Define the \(N\)'th partial sum of the Fourier series for \(f\) to be: \[ S_Nf(x) = \sum_{n=-N}^N \hat{f}(n) e^{2\pi inx} \]

Suppose that \(f\) is continuous on \([0,1]\) and \(\hat{f}(n)\) is absolutely summable. Then \(S_Nf(x)\rightarrow f(x)\) uniformly on \([0,1]\).

Suppose \(f\) is Riemann integrable on \([0, 1]\) and \(\hat{f}(n) = O(1/|n|)\).

  1. If \(f\) is continuous at \(x_0\in[0,1]\) then \(S_Nf(x_0)\rightarrow f(x_0)\)
  2. If \(f\) is continuous on \([0,1]\) then \(S_Nf(x)\rightarrow f(x)\) uniformly on \([0,1]\).

The following two results are useful corollaries of the last theorem:

Suppose that \(f\) is Riemann integrable on \([0, 1]\) and \(\hat{f}(n) = O(1/|n|)\). Then whenever \(f(x-)\) and \(f(x+)\) exist, \[ S_Nf(x_0)\rightarrow \frac{f(x+) + f(x-)}{2} \]

Suppose that:

  1. \(f\) is continuously differentiable except at finitely many points in \([0,1]\),
  2. \(f'(x)\) is bounded on the set of points at which it exists.

Then, \(f(x+)\) and \(f(x-)\) exist for every \(x\in[0,1]\) and \[ S_Nf(x) \rightarrow \frac{f(x+) + f(x-)}{2} \] for all \(x\).

(Carleson) Let \(f\in L^p(0, 1)\) for \(1 < p \le \infty\). Then \(S_Nf(x)\) converges pointwise almost everywhere to \(f(x)\).
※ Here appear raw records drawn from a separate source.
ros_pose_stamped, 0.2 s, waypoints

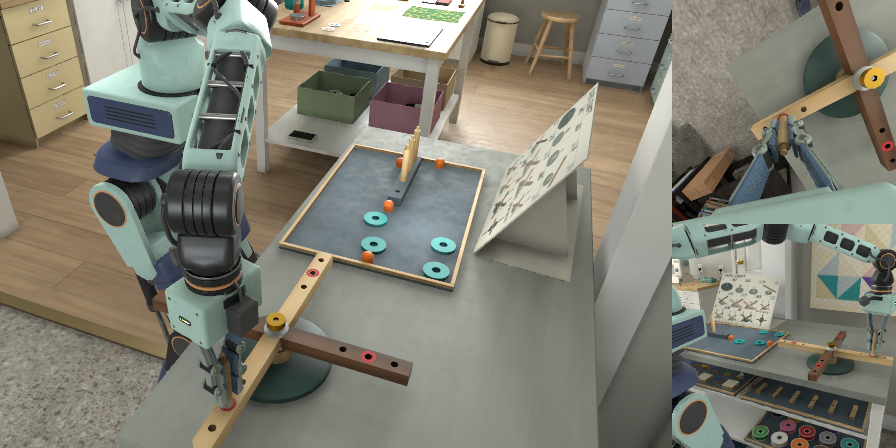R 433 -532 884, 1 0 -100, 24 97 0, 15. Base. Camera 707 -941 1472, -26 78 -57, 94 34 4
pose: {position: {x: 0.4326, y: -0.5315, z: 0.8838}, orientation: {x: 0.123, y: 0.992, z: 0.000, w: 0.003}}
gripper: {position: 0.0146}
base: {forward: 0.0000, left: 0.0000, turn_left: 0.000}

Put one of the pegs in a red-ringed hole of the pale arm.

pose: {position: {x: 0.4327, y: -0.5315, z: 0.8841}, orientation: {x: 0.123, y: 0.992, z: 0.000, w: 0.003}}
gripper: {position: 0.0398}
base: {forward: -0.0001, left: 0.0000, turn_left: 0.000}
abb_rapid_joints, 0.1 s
(Fejér) Define the Fejér sum of \(f\) to be \[ \sigma_Nf(x) = \frac{1}{N+1}\sum_{n=0} ^ N S_nf(x) = \sum_{n=-N}^N \frac{N + 1 - |n|}{N+1} \hat{f}(n) e^{2\pi i nt} \] Then,

  1. If \(f\) is continuous at \(x_0\) then \(\sigma_Nf(x_0) \rightarrow f(x_0)\), and
  2. If \(f\) is continuous on \([0,1]\) then \(\sigma_Nf(x) \rightarrow f(x)\) uniformly on \([0,1]\).
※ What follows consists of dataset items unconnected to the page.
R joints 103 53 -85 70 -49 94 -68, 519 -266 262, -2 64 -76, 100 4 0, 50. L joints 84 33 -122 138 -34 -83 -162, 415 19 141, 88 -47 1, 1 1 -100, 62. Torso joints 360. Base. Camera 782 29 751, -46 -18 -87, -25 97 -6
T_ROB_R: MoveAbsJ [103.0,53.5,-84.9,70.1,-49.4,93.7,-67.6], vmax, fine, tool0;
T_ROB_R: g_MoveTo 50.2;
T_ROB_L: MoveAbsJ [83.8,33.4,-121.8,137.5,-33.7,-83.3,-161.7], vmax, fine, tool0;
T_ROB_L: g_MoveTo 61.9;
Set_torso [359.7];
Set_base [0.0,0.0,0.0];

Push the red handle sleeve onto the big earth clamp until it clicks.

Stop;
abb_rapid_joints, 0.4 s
(Parseval's Theorem) Let \(f \in L^2(0,1)\). Then its Fourier coefficients are in \(\ell^2(\ZZ)\) and \[ \int_0^1 |f(x)|^2 dx = \sum_{n=-\infty}^\infty |\hat{f}(n)|^2 \] Thus the map \(f \in L^2(0,1) \rightarrow {f}\in\ell^2(\ZZ)\) is unitary.

Fourier Transforms

Let \(f\in L^1(\RR)\) and define the Fourier transform \[ (\F f)(\xi) = \int_{-\infty}^\infty f(x) e^{-2\pi i x\xi} \,dx \] Likewise for integrable \(g(\xi)\) define the inverse Fourier transform \[ (\F^{-1}g)(x) = \int_{-\infty}^\infty g(\xi) e^{2\pi i x\xi} \, d\xi \]
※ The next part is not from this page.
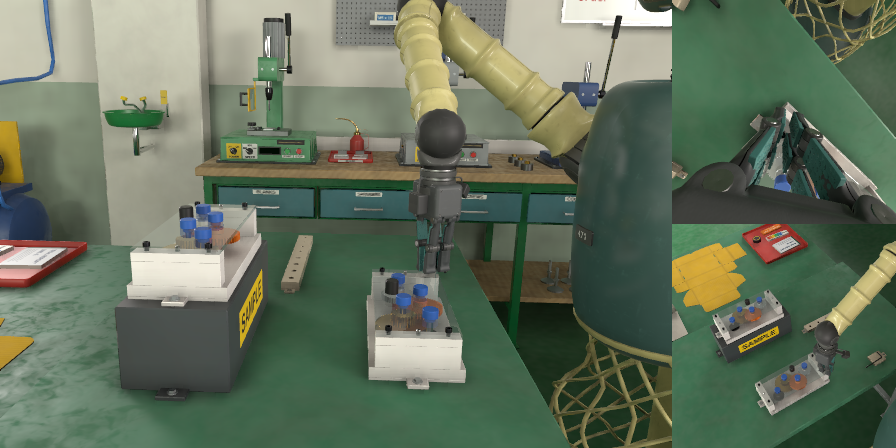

(Fourier Inversion Theorem) If \(f \in L^1(\RR)\) and also \(\F f \in L^1(\RR)\) then \((\F^{-1}\F f)(x) = f(x)\) for almost every \(x\in\RR\).

If, in addition, \(f\) is continuous, then \((\F^{-1}\F f)(x) = f(x)\) for all \(x\in\RR\).

(Plancherel Theorem) If \(f\in L^1(\RR)\cap L^2(\RR)\) then \(\F f\in L^2(\RR)\) and \[ \int_{-\infty}^\infty |(\F f)(\xi)|^2\,d\xi = \int_{-\infty}^\infty |f(x)|^2 \,dx \]

Thus the map \(f\rightarrow\F f\) is an isometry from \(f\in L^1(\RR)\cap L^2(\RR)\) into \(L^2(\RR)\), which extends to a unitary \(L^2(\RR)\rightarrow L^2(\RR)\). This unitary is called the Plancherel transform.

The fact that \(\F\) is unitary means that \(\ip{\F f}{\F g} = \ip{f}{g}\) and so for \(f, g \in L^2(\RR)\rightarrow L^2(\RR)\), \[ \begin{align} \ip{\F f}{\F g} &= \int \overline{ f(x)e^{-2\pi i x \xi}} g(x') e^{-2\pi i x' \xi} dx dx' d\xi \\ & = \int \overline{f(x)}g(x') e^{2\pi i (x-x')\xi} dx dx' d\xi \\ &= \ip{f}{g} \\ &= \int \overline{f(x)}g(x) dx \end{align} \] This justifies use of the shortcut formula \[ \int e^{2\pi i (x-x')\xi} d\xi = \delta(x-x') \]